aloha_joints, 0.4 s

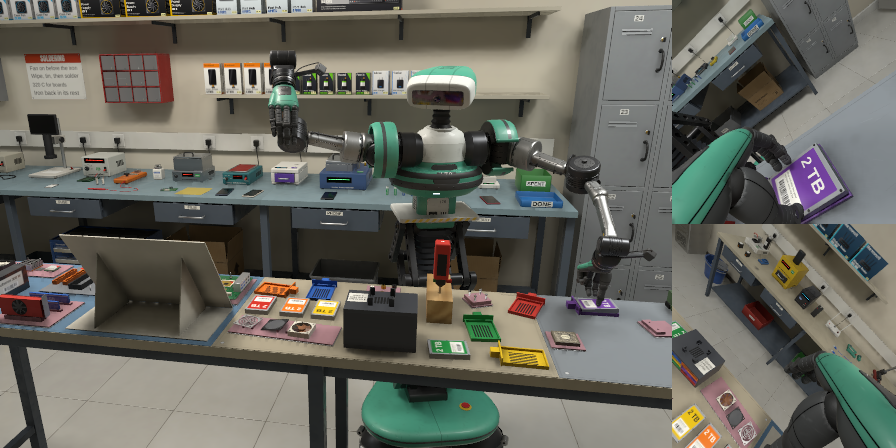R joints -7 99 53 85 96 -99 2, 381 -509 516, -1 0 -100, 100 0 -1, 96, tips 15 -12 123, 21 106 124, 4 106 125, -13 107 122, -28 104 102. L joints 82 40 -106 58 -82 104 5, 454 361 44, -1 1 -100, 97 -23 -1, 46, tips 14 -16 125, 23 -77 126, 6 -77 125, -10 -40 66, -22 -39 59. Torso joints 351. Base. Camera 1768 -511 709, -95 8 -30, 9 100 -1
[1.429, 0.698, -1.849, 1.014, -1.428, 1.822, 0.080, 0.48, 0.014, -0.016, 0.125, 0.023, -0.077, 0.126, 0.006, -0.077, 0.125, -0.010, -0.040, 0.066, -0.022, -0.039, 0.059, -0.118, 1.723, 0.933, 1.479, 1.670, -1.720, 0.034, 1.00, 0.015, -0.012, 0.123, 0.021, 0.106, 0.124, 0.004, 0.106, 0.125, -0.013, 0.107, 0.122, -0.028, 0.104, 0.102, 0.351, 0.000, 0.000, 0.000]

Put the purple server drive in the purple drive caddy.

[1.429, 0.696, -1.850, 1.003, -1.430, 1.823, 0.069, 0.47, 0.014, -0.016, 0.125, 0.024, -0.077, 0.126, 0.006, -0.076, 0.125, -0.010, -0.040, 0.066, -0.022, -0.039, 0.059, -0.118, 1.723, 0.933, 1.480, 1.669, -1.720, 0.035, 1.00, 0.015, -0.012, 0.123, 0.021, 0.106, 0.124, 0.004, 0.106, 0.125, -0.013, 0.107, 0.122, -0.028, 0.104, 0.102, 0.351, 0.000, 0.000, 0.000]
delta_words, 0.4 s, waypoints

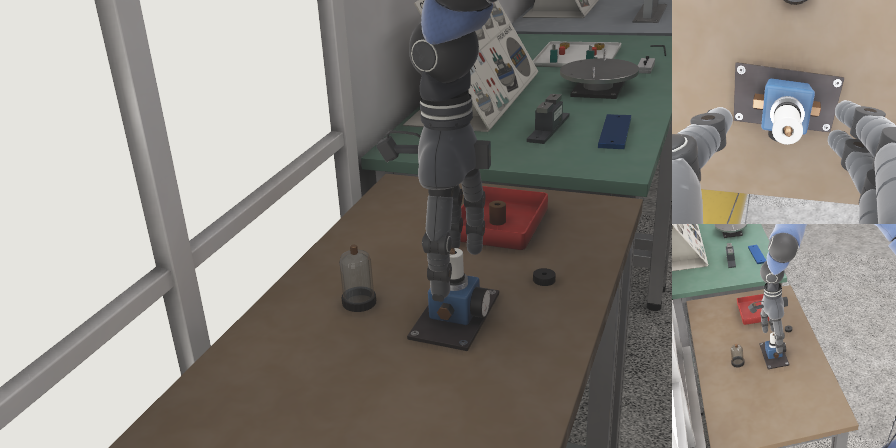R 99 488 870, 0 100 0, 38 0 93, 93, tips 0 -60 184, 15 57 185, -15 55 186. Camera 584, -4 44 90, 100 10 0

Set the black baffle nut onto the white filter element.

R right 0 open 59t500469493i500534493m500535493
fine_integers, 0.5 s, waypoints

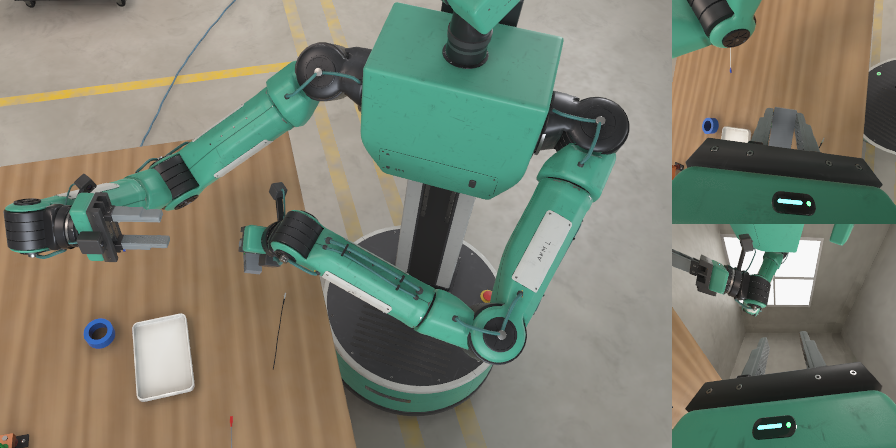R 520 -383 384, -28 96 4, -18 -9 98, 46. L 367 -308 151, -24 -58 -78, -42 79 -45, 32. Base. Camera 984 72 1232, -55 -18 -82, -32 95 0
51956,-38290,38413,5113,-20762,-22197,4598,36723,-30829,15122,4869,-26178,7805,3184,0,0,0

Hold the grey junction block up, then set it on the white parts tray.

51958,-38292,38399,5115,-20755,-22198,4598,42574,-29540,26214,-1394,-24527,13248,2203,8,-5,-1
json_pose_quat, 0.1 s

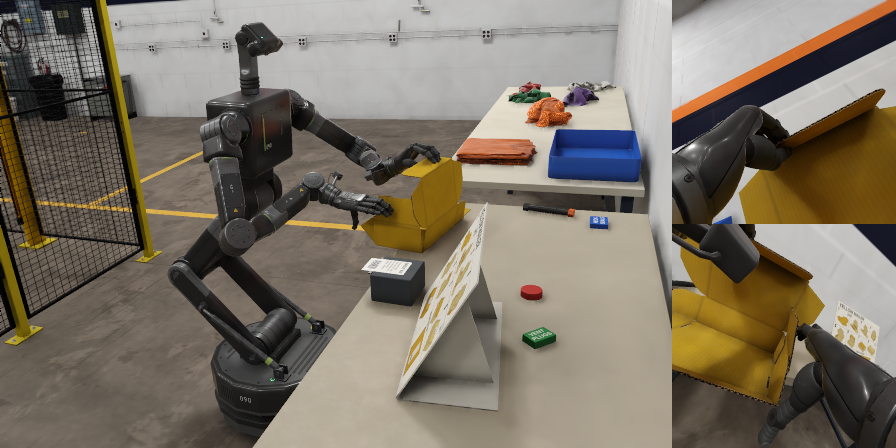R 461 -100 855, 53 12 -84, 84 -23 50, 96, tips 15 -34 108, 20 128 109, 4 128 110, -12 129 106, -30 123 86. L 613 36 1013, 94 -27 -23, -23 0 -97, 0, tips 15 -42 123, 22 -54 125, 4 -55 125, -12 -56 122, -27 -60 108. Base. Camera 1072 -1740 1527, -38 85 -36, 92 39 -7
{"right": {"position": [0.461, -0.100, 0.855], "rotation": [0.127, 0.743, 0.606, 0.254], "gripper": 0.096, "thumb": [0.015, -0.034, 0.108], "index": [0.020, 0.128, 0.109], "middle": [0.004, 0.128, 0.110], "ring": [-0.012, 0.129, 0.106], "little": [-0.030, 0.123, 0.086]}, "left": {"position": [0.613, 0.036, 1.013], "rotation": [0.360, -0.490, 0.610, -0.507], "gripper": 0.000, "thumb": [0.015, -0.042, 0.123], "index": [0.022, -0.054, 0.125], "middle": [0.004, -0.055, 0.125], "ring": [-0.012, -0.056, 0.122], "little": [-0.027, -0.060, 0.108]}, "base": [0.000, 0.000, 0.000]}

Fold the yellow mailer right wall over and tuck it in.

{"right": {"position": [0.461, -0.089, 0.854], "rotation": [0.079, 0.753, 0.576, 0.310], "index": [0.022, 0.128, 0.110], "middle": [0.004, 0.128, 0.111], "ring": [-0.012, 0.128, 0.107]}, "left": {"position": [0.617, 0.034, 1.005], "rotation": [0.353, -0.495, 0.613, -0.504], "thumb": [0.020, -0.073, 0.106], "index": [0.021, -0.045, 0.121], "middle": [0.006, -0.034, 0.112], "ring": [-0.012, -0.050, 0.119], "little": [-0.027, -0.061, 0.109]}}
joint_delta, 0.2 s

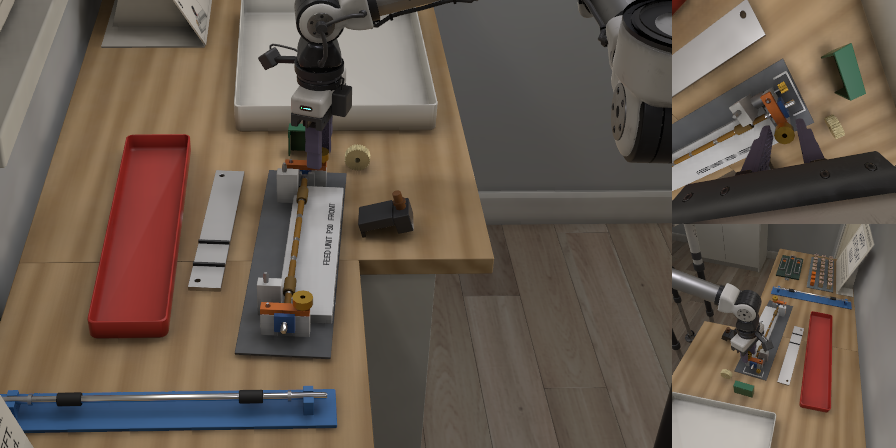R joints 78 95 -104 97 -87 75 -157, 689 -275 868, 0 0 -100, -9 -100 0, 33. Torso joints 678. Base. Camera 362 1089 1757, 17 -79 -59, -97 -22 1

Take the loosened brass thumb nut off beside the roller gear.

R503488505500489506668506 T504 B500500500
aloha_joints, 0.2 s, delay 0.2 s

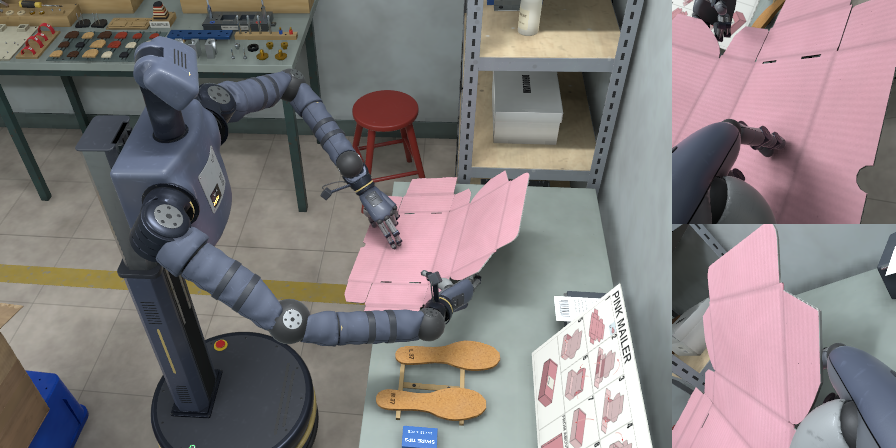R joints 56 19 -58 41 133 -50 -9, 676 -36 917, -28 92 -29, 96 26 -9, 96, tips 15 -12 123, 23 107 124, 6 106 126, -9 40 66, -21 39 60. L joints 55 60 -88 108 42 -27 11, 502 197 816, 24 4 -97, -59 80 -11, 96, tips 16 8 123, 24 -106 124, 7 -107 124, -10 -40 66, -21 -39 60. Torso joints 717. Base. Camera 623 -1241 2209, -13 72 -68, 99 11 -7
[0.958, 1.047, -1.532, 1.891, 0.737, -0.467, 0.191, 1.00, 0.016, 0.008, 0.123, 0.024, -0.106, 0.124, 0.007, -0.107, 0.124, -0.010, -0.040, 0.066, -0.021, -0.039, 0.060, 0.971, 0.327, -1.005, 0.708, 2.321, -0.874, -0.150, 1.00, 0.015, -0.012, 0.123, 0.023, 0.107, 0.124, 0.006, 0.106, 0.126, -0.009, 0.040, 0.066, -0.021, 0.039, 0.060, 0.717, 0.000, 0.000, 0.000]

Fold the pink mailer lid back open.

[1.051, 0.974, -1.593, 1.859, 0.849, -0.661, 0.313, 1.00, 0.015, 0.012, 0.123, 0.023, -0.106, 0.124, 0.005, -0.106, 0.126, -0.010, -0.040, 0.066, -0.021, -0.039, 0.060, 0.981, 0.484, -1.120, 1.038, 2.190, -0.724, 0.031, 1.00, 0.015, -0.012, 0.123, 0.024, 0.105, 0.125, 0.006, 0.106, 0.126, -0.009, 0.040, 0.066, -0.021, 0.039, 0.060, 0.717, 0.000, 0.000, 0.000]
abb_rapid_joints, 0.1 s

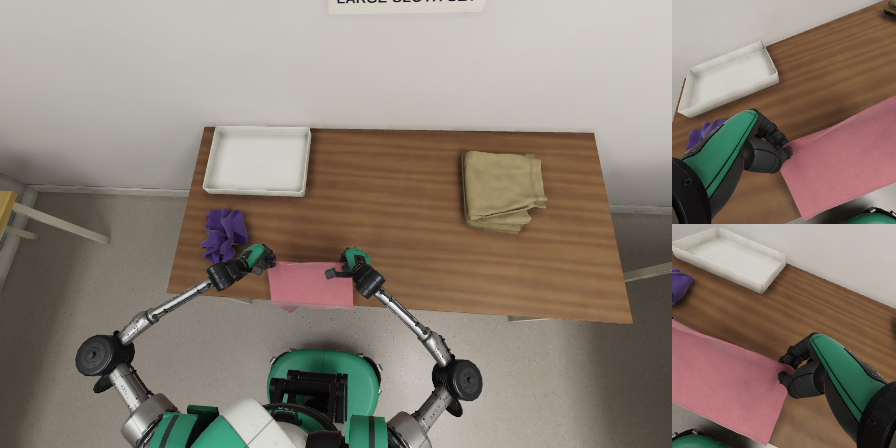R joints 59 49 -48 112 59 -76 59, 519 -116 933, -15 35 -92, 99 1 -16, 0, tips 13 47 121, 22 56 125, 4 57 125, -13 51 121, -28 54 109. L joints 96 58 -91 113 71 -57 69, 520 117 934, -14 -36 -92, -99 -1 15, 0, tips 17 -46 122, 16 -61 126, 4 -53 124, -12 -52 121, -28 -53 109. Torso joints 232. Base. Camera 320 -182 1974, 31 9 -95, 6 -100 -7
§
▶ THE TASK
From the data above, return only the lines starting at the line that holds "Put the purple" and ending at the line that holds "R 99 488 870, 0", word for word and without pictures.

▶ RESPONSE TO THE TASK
Put the purple server drive in the purple drive caddy.

[1.429, 0.696, -1.850, 1.003, -1.430, 1.823, 0.069, 0.47, 0.014, -0.016, 0.125, 0.024, -0.077, 0.126, 0.006, -0.076, 0.125, -0.010, -0.040, 0.066, -0.022, -0.039, 0.059, -0.118, 1.723, 0.933, 1.480, 1.669, -1.720, 0.035, 1.00, 0.015, -0.012, 0.123, 0.021, 0.106, 0.124, 0.004, 0.106, 0.125, -0.013, 0.107, 0.122, -0.028, 0.104, 0.102, 0.351, 0.000, 0.000, 0.000]
delta_words, 0.4 s, waypoints

R 99 488 870, 0 100 0, 38 0 93, 93, tips 0 -60 184, 15 57 185, -15 55 186. Camera 584, -4 44 90, 100 10 0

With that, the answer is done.